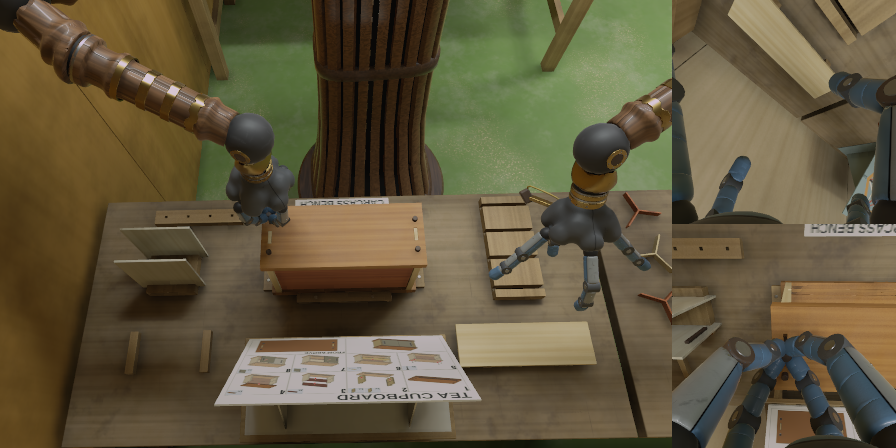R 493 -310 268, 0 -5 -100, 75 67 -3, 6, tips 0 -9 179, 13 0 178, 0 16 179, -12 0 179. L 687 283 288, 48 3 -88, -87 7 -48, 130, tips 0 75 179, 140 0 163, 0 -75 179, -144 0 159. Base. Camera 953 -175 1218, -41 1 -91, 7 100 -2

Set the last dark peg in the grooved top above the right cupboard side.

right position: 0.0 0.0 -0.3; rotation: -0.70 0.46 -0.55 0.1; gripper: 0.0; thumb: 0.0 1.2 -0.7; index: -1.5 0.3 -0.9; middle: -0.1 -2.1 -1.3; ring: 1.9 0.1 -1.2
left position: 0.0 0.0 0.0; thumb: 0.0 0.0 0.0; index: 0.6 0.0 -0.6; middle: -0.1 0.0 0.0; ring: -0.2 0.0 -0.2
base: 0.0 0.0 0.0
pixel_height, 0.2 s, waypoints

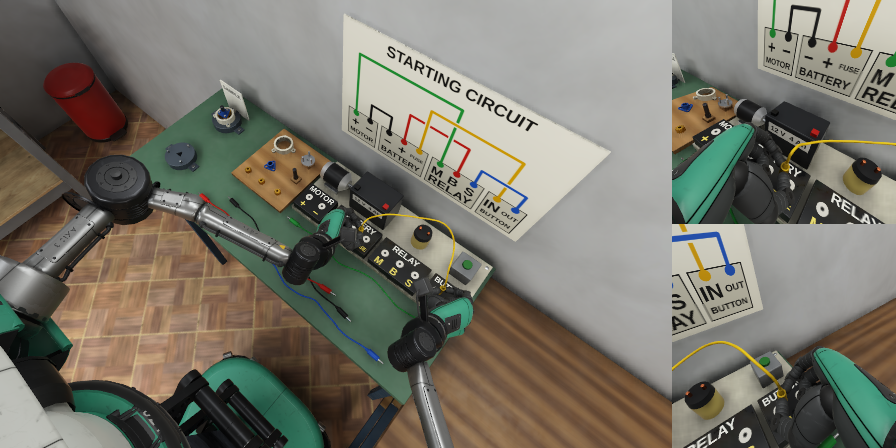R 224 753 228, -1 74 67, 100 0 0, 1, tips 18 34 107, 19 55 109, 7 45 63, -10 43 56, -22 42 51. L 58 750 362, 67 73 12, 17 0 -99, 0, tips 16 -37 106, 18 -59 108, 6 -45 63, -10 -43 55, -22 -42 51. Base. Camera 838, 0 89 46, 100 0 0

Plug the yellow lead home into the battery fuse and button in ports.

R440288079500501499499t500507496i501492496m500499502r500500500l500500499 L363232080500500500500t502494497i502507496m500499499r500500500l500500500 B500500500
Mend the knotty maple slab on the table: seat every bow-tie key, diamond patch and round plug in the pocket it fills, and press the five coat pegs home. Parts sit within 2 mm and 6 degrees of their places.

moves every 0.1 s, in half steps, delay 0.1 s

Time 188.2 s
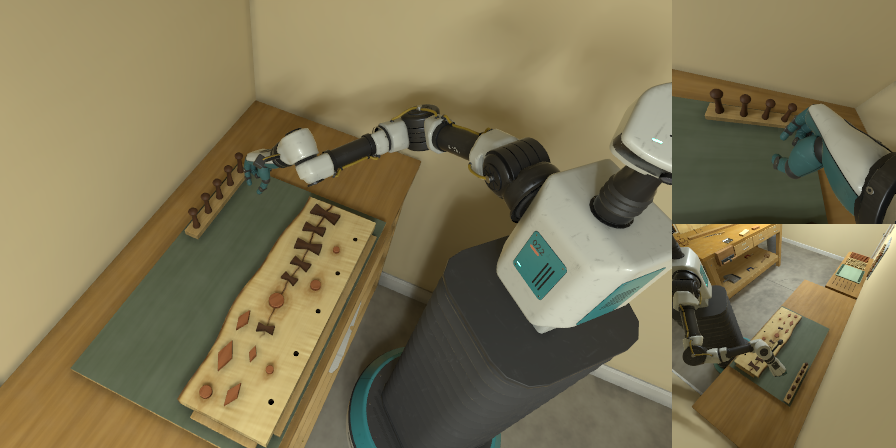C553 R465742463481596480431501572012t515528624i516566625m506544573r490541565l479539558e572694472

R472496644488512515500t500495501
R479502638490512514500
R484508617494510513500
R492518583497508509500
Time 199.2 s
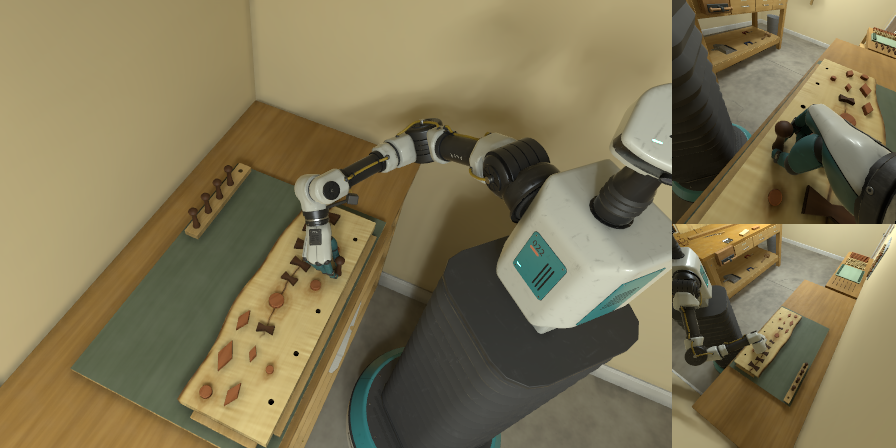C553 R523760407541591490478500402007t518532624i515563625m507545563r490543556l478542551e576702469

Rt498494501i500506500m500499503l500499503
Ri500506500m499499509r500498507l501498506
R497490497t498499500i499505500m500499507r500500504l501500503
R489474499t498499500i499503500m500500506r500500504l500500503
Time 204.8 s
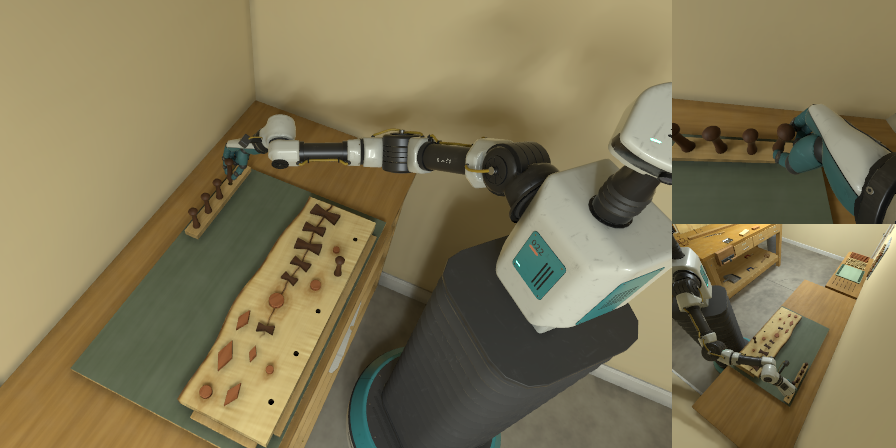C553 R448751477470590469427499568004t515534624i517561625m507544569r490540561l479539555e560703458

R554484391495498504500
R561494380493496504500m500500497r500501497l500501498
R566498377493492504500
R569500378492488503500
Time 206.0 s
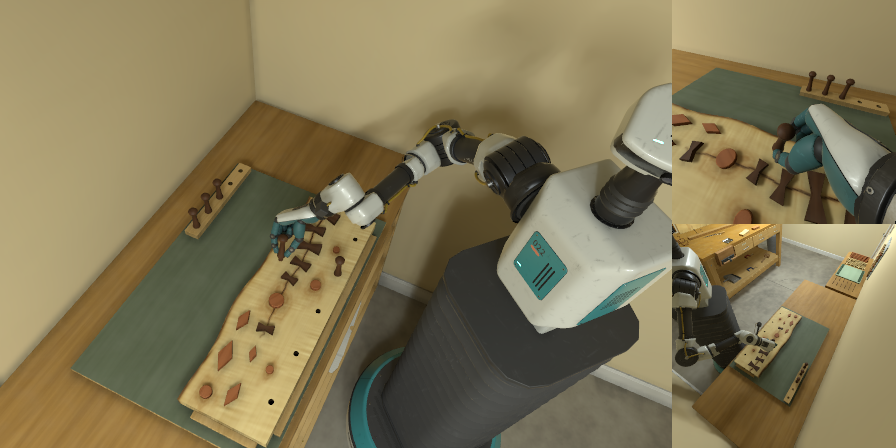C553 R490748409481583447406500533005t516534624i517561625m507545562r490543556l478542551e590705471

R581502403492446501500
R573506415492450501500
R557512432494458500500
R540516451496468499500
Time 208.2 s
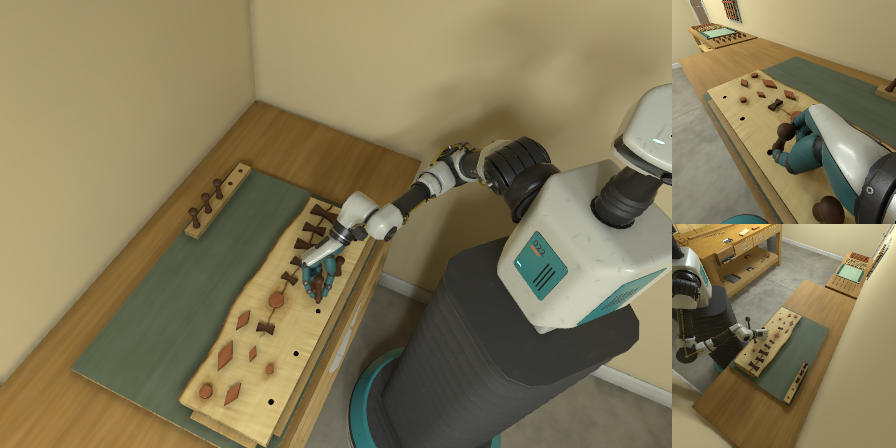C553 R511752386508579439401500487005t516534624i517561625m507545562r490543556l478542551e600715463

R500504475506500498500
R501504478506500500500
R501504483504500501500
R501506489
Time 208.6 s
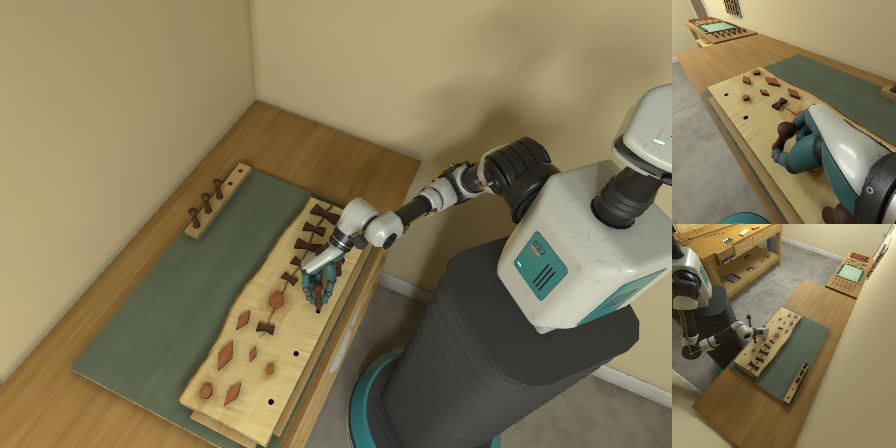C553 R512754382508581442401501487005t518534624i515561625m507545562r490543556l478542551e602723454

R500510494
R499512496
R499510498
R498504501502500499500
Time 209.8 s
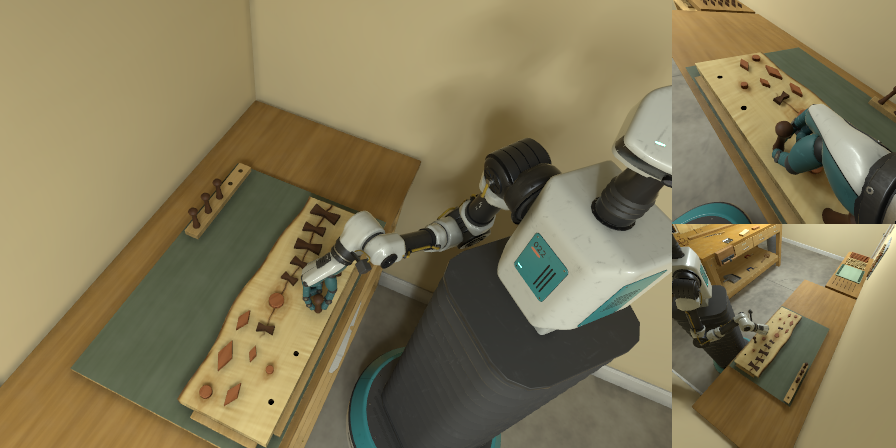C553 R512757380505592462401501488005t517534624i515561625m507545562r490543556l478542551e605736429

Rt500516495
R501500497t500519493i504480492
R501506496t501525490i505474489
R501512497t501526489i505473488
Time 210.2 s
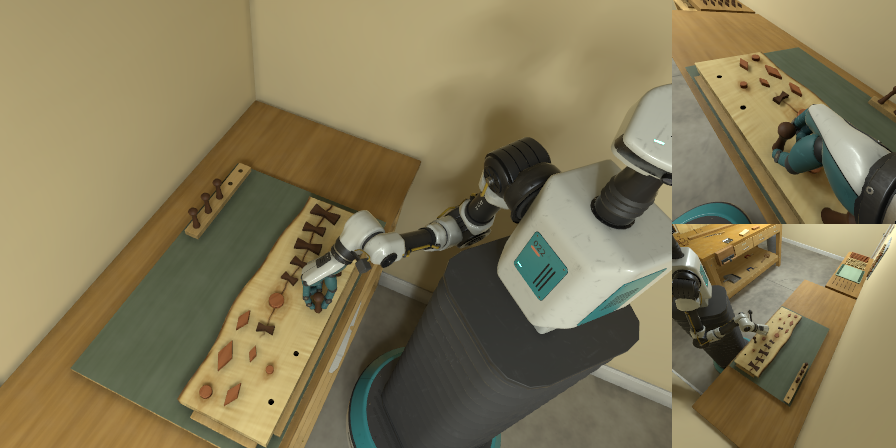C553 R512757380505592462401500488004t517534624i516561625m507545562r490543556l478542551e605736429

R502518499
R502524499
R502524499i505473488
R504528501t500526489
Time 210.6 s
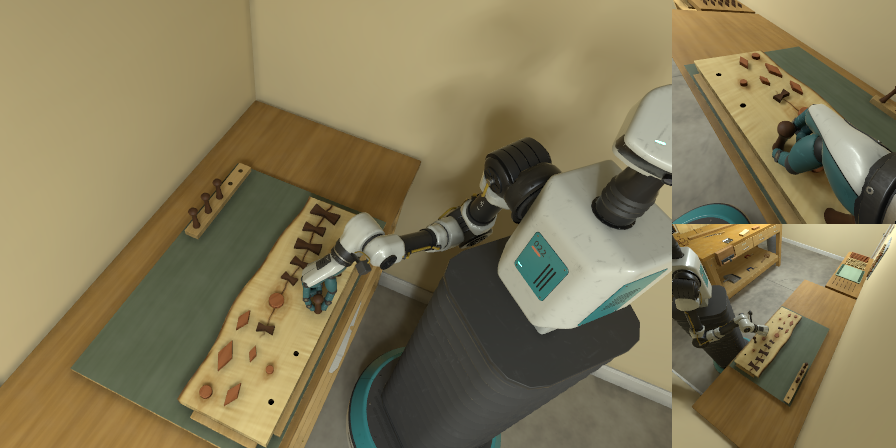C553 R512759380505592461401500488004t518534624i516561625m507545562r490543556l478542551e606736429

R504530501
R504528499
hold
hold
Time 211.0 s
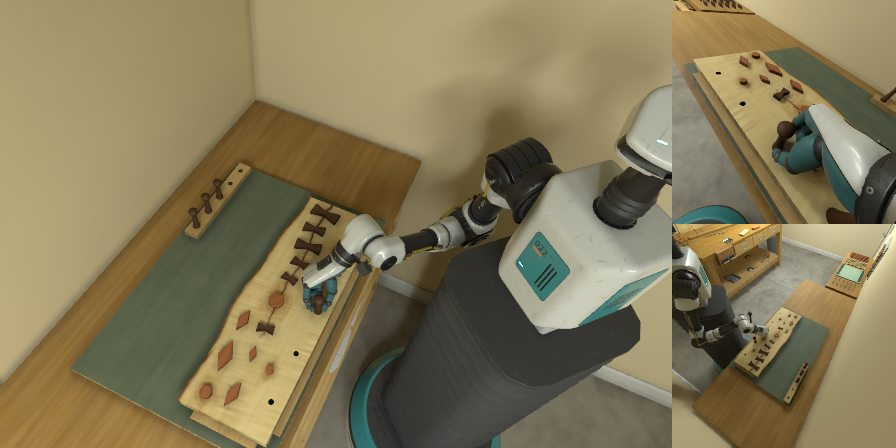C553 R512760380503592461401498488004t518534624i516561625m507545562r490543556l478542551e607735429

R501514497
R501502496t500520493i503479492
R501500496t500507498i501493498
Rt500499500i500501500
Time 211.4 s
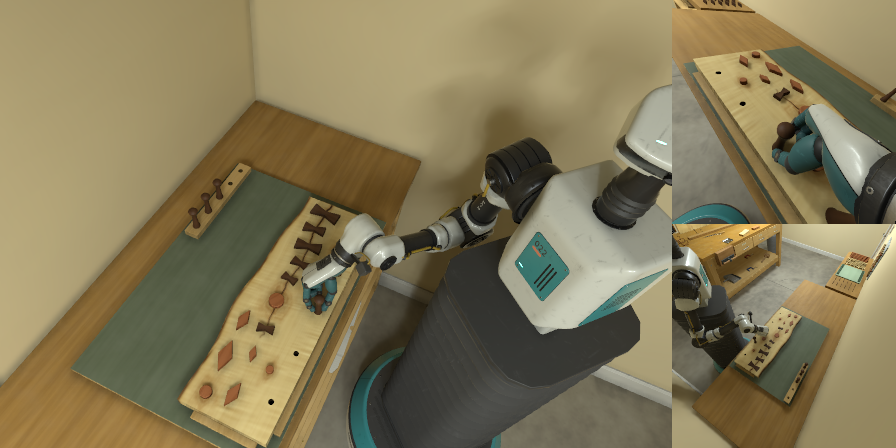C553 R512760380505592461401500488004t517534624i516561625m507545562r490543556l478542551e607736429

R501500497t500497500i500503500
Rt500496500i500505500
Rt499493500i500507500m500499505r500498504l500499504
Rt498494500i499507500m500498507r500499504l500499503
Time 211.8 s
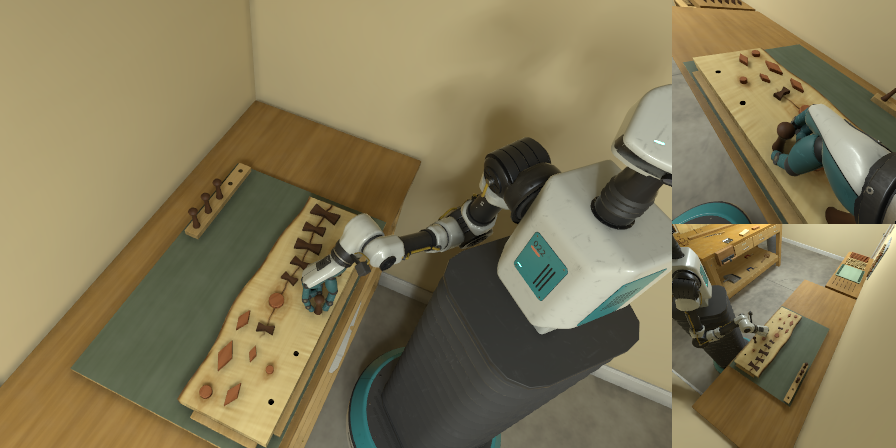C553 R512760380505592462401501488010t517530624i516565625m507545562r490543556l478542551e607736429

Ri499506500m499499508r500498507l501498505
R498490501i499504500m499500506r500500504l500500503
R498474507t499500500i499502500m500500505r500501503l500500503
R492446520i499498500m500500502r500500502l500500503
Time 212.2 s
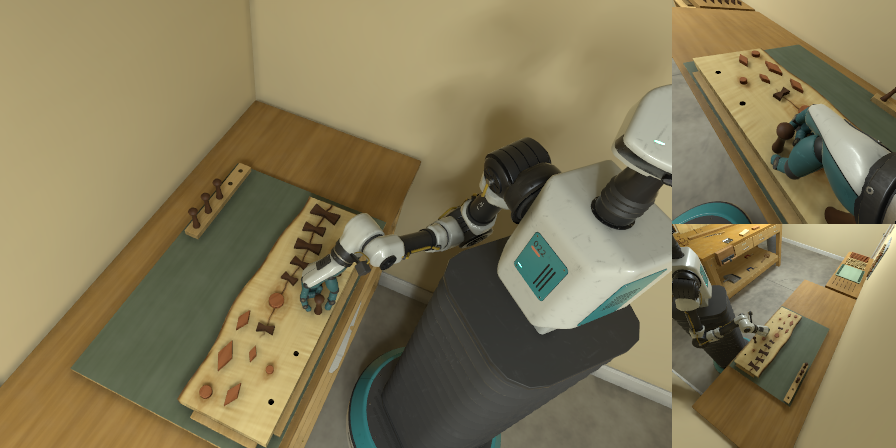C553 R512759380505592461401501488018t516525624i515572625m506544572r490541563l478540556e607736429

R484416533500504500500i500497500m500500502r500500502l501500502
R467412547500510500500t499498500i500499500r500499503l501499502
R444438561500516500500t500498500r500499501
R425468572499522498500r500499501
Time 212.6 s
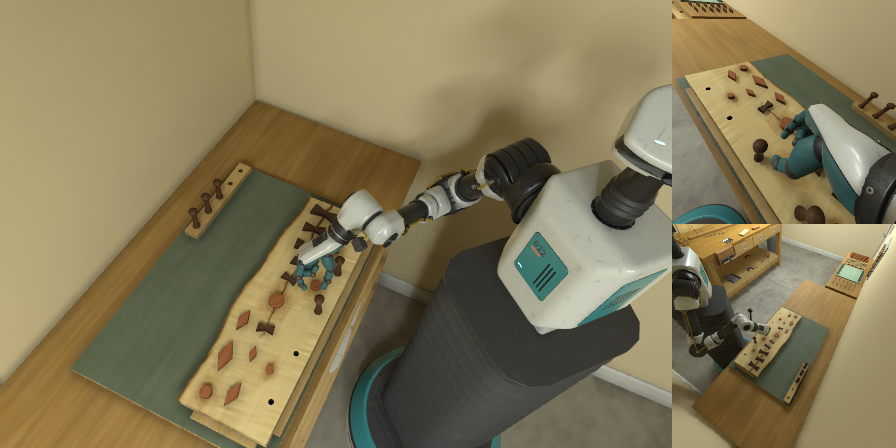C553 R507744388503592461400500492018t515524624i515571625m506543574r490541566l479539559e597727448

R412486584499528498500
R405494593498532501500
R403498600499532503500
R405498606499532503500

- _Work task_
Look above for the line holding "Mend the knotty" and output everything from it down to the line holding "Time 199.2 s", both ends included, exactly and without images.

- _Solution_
Mend the knotty maple slab on the table: seat every bow-tie key, diamond patch and round plug in the pocket it fills, and press the five coat pegs home. Parts sit within 2 mm and 6 degrees of their places.

moves every 0.1 s, in half steps, delay 0.1 s

Time 188.2 s
C553 R465742463481596480431501572012t515528624i516566625m506544573r490541565l479539558e572694472

R472496644488512515500t500495501
R479502638490512514500
R484508617494510513500
R492518583497508509500
Time 199.2 s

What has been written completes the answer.